Statistics, OSHA Lawsuit Against AT&T Operator & Other DOL Action Highlights Rising Retaliation Exposures

February 10, 2014

A new Department of Labor (DOL) lawsuit filed in Cleveland against The Ohio Bell Telephone Company and other DOL enforcement news released today remind U.S. businesses again of the growing need to recognize and manage exposure to retaliation claims when dealing with workers who have reported injuries or other Occupational Health & Safety Act of 1974 (OSHA Laws), discrimination, wage and hour or other federal laws that include anti-retaliation or whistleblower protections.

AT&T Operator Sued Under OSHA

Filed in the U.S. District Court for the Northern District of Ohio, Eastern Division, the In the Matter of: Perez v. The Ohio Bell Telephone Company, Civil Action No. 1:14-cv-269 lawsuit charges The Ohio Bell Telephone Company, which operates as AT&T, violated the whistleblower provisions of the OSHA Laws. The complaint alleges that in 13 separate incidents, 13 employees of AT&T were disciplined and given one- to three-day unpaid suspensions for reporting injuries that occurred on the job.

OSHA enforces the whistleblower provisions of 22 statutes protecting employees who report violations of various airline, commercial motor carrier, consumer product, environmental, financial reform, food safety, motor vehicle safety, health care reform, nuclear, pipeline, public transportation agency, railroad, maritime and securities laws.  These whistleblower provisions generally prohibit employers from retaliating against employees who raise concerns or provide information to their employer or the government under any of these laws.

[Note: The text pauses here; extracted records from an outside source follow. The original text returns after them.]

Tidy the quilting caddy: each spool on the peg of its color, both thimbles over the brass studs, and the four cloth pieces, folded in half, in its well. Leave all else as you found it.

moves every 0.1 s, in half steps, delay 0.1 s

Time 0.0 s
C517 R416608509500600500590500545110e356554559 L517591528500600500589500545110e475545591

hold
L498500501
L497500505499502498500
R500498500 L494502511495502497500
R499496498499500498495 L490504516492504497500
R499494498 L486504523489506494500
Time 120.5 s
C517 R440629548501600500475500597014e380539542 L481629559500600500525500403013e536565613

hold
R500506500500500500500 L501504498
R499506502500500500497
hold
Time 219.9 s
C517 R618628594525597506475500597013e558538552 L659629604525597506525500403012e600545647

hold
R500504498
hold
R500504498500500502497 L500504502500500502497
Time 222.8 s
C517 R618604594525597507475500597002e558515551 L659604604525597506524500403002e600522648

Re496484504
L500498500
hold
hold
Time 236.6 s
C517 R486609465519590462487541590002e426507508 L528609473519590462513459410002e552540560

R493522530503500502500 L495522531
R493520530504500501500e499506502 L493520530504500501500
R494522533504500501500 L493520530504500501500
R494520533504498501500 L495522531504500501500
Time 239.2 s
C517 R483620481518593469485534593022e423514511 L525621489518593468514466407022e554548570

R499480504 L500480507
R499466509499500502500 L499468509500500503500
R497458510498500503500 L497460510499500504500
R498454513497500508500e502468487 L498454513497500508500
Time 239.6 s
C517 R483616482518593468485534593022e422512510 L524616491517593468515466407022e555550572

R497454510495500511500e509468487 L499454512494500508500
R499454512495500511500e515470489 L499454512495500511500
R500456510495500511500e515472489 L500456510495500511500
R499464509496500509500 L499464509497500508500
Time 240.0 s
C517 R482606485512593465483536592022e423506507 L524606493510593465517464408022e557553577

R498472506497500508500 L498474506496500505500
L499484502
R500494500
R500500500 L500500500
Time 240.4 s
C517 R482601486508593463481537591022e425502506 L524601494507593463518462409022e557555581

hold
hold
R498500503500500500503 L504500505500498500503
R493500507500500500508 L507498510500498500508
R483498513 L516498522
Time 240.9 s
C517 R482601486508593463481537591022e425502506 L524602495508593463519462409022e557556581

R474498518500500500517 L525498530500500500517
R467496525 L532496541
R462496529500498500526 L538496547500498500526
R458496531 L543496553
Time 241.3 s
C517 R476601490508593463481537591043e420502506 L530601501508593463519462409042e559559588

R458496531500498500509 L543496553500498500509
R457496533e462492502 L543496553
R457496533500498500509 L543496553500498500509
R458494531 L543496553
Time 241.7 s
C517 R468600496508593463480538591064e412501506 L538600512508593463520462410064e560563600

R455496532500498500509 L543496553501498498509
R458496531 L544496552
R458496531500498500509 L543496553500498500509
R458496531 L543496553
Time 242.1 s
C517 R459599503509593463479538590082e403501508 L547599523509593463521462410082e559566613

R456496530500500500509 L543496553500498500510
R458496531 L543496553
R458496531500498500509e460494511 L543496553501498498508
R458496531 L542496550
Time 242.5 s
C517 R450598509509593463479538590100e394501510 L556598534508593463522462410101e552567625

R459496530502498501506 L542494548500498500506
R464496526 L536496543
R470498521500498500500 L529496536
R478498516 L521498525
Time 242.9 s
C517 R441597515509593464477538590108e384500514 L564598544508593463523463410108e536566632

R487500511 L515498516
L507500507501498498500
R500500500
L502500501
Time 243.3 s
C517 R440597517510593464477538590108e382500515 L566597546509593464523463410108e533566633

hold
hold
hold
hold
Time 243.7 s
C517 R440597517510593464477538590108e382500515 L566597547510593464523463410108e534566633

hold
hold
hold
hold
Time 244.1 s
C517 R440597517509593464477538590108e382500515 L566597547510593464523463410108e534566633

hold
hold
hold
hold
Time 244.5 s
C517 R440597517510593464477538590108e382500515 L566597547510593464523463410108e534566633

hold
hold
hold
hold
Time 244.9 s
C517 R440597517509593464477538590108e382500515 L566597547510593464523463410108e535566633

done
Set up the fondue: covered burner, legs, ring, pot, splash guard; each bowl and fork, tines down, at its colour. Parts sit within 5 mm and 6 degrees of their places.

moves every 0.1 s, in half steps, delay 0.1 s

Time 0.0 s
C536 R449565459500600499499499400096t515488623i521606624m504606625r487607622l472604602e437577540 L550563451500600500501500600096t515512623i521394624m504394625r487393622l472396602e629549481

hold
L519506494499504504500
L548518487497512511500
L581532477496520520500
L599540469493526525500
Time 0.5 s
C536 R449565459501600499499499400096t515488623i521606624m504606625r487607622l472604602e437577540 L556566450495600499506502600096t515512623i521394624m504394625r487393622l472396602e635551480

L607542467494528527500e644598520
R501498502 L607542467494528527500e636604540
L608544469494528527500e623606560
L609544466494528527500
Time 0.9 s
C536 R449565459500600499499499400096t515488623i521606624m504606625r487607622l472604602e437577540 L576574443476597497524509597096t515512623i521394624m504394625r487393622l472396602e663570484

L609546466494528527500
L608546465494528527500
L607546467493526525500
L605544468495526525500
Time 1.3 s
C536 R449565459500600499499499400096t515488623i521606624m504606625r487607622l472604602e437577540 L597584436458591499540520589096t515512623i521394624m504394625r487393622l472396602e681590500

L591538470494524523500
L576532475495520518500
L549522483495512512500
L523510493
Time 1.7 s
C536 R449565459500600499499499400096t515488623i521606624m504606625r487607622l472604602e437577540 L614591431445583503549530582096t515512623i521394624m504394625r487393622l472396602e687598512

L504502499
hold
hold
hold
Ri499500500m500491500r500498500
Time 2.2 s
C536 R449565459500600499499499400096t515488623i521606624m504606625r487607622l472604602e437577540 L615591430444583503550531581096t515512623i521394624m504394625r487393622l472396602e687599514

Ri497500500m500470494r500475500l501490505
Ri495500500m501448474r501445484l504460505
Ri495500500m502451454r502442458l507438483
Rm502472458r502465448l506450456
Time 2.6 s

The lawsuit illustrates the difficulty that U.S. employers increasingly face when dealing with workers who have filed complaints or participated in other protected activity under the OSHA Laws or other laws with whistleblower or anti-retaliation provisions.  OSHA claims that the employer wrongfully retaliated against 13 Ohio employees who received unpaid suspensions after reporting work place injuries from 2011 to 2013.  However, the company claims that the suspensions were appropriate disciple against the impacted employees for his or her violation of a workplace safety standard.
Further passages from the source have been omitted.